For most children, a dentist’s appointment will just be counting the teeth, looking at them, and checking that they’ve all come through normally. But sadly, problems – some of them preventable – do arise.

Tooth decay is still the big issue, including cases of ‘baby bottle decay’ where young children have been given bottles of sugary drink late at night. It’s rarer than it used to be, but around one in three five-year-olds have some decay by the time they get to school. This shouldn’t happen because decay is preventable.

Teeth take time to develop – and so do problems. Usually, these will not appear until a child’s second teeth start to come through, around the age of six. Between the age of five to seven, the front teeth will change from baby to adult teeth, with the molars coming in next. It’s from this point that potential problems may arise with overcrowding, or protruding teeth. It’s a waiting game to see how the teeth develop – although in some instances dentists identify future overcrowding and carry out extractions to make room. Generally, the dentist will moitor these problems from an early age, but will not actually start treating them until the early teens.

Avoid fizzy drinks, but if kids do have the odd one get them to drink through a straw which helps the sugar bypass the teeth.


When you’re brushing…

Use a pea-sized blob of fluoride toothpaste.

Brush twice a day, two minutes at a time.

Supervise children under seven, and do younger children yourself.

Use the correct toothbrush for your child’s age.

Get your child to spit, not rinse – this helps fluoride stay on the teeth for longer.

Don’t floss baby teeth, but introduce floss and children’s mouthwash once adult teeth are through.

When you’re eating…

Avoid fizzy drinks, but if kids do have the odd one get them to drink through a straw which helps the sugar bypass the teeth.

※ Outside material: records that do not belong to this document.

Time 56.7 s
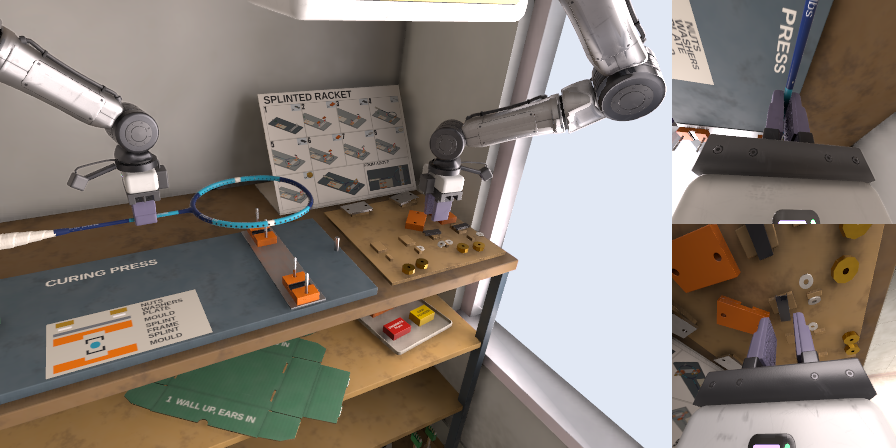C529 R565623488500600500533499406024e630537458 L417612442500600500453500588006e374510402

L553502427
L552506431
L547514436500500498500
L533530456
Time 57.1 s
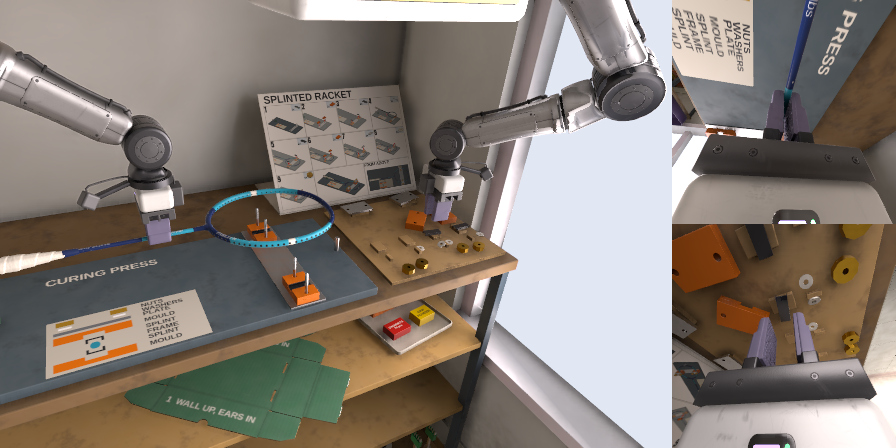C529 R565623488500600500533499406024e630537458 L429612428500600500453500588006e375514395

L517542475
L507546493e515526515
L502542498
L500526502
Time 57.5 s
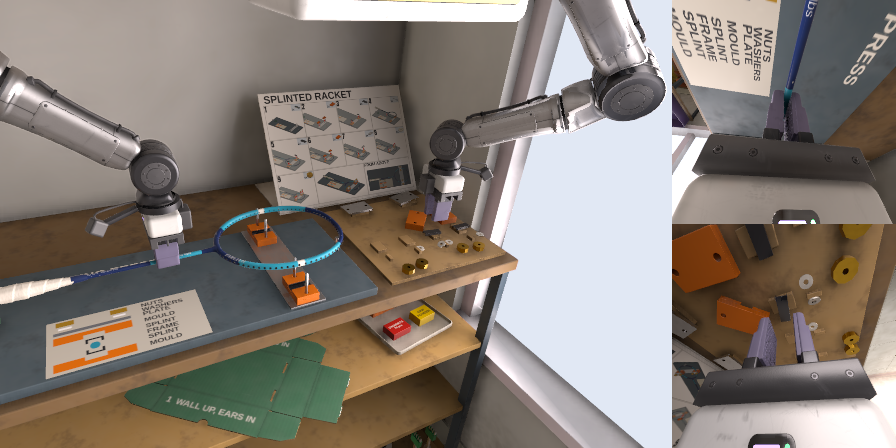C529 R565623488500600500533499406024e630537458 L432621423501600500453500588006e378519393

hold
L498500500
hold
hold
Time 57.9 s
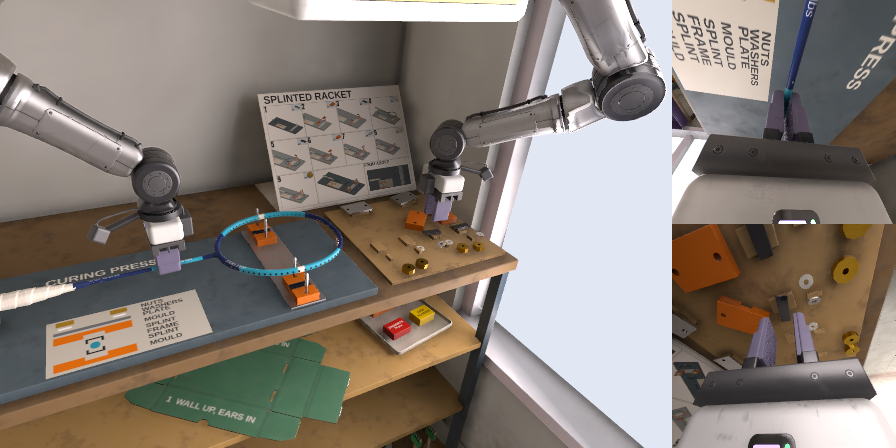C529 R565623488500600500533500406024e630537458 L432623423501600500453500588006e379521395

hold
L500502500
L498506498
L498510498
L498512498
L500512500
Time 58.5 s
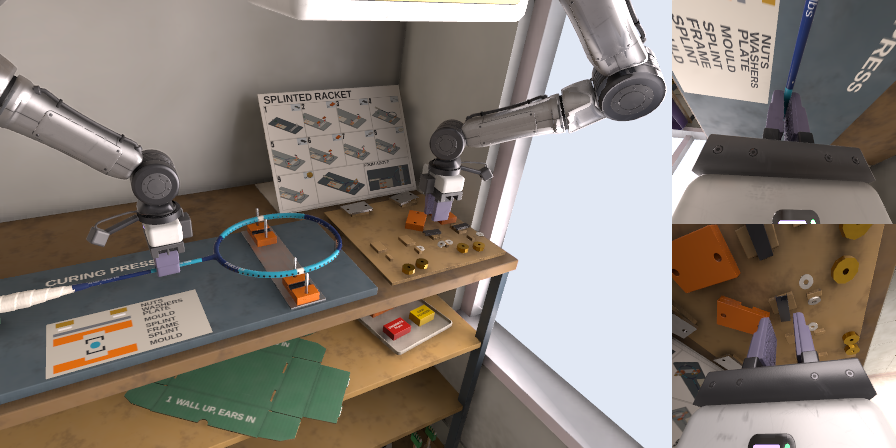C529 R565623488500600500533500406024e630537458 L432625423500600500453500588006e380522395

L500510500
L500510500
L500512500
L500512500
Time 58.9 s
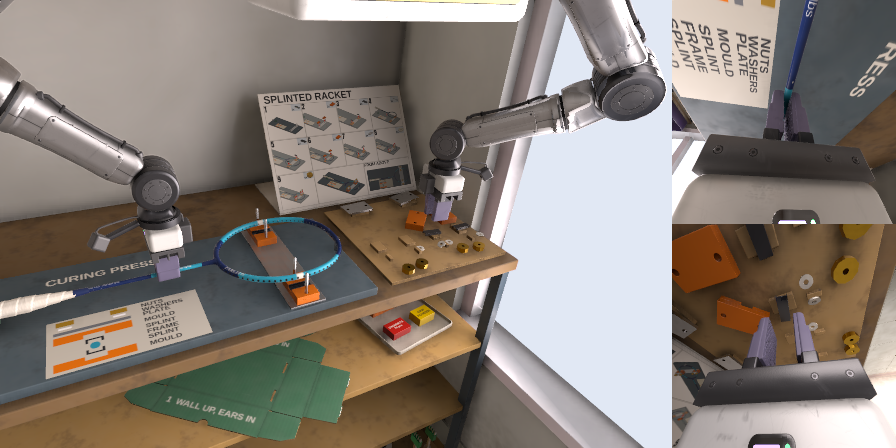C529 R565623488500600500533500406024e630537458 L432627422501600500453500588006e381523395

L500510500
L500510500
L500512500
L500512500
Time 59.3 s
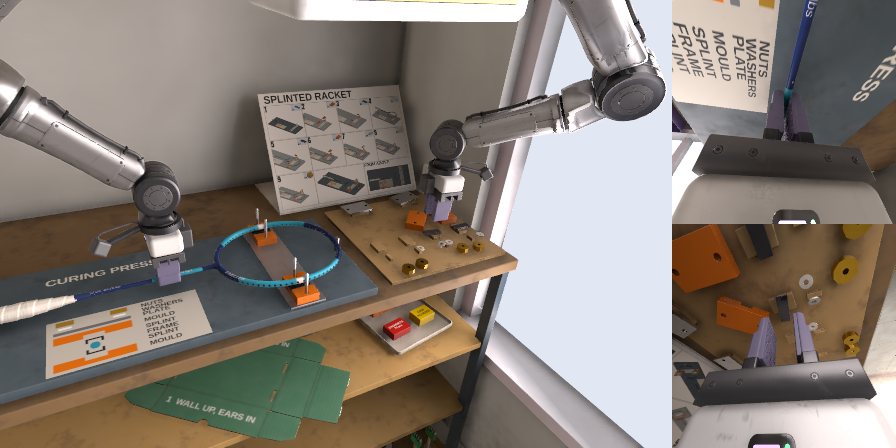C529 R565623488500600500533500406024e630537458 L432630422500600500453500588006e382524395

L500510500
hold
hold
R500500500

Discourage endless snacking.

Choose snacks like breadsticks and cheese, which don’t contain sugar.


My child’s knocked a tooth out

If your child knocks out a baby tooth, it’s worth getting him seen by your dentist as soon as possible: although it’s unlikely that any action will be taken, as the tooth would have fallen out in time anyway. If your child knocks out an adult tooth, it can be replaced. Find the tooth and put it back in the socket straight away – then get to a dentist. If the tooth won’t go back in, either put it in milk, or in the child’s cheek, until you get to the dentist.

My child needs a filling

Fillings are likely to be done under local anaesthetic. The dentist will usually apply a topical anaesthetic to numb the gum on a cotton roll in the cheek before carrying out the injection to numb the tooth. The injection will be quick and should hardly hurt at all. Again, a positive attitude is key to helping your child stay calm. It’s important not to pass on your own preconceptions. An injection shouldn’t actually be painful if the gum has been numbed beforehand. But if you say afterwards: ‘That didn’t hurt, did it?’ your child will pick up that it could be painful and will be more resistant to the procedure next time.


Five-year-old son Arthur was playing ‘spinning round’ with one of his friends when he spun out of control and fell on his face. His mum Naomi takes up the story.

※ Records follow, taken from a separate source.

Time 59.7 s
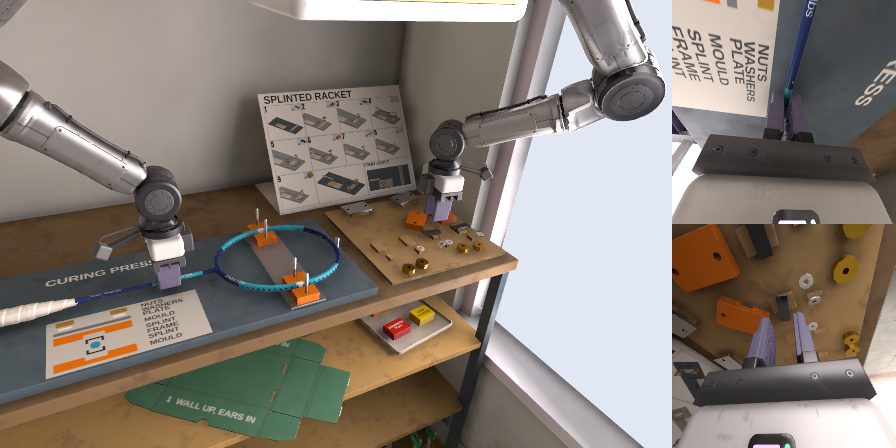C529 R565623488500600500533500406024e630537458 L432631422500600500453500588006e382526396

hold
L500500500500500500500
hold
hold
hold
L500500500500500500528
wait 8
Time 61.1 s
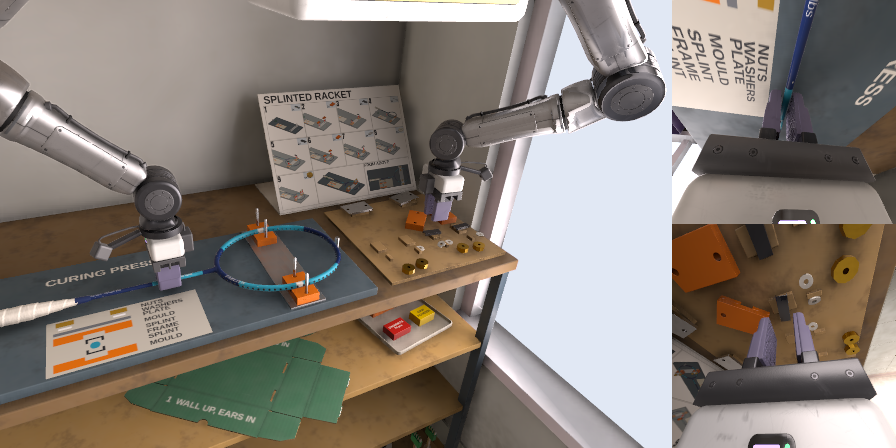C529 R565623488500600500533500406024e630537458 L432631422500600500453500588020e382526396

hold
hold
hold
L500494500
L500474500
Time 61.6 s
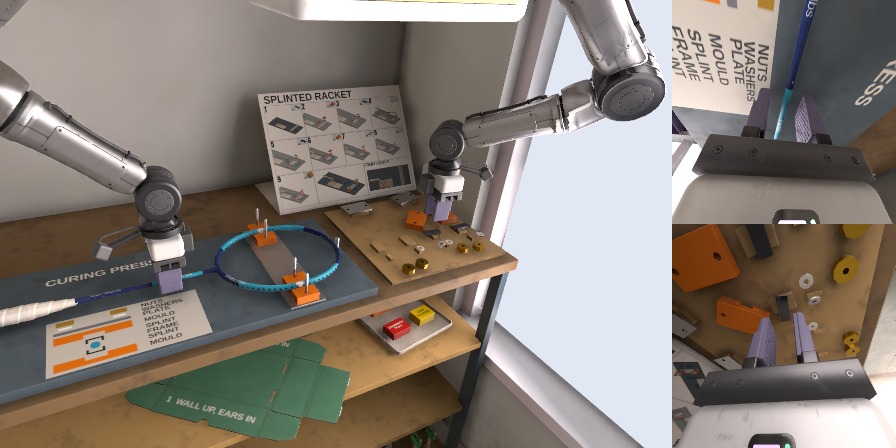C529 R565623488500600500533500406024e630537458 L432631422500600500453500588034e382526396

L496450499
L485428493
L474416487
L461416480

‘One of his front baby teeth had taken a severe knock. It was wobbly and bleeding. I rang our dentist straight away. “Bring him in this afternoon,” she said.

In the chair, Arthur asked the dentist hopefully: “Will it fall out so I get money for it?” “In time, but probably not today,” she said.

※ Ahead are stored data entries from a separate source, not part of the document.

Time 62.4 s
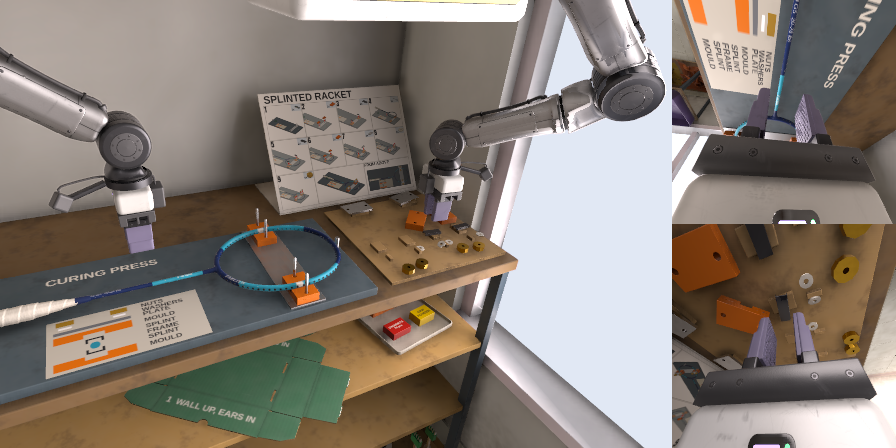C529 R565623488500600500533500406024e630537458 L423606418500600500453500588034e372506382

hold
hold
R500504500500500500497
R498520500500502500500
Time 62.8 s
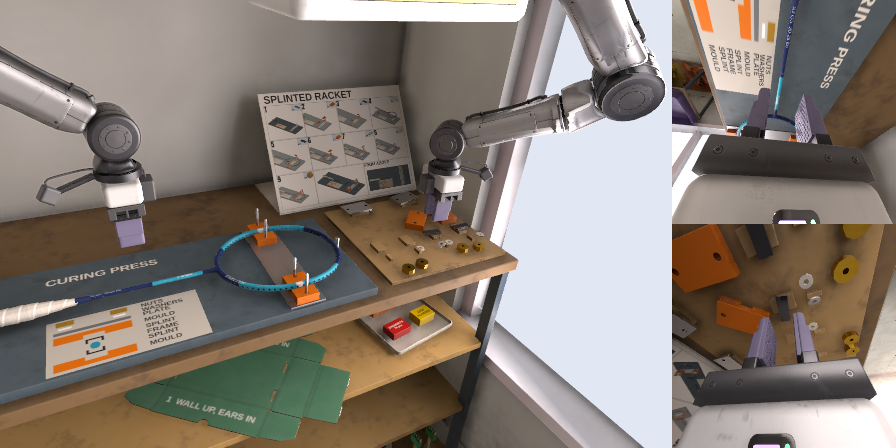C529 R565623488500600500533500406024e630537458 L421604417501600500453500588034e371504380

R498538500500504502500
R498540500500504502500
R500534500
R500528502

The dentist advised me that as it was a baby tooth, there was no need to do anything. “It will probably be one of the first to fall out, but there’s no actual damage,’ she said. ‘Keep an eye on it and come back if it starts to feel sore, as it could be infected.”

She told Arthur he was a very brave boy, and gave him a sticker. Everything healed very quickly. Six months later, the tooth still hasn’t fallen out – but Arthur is living in hope!’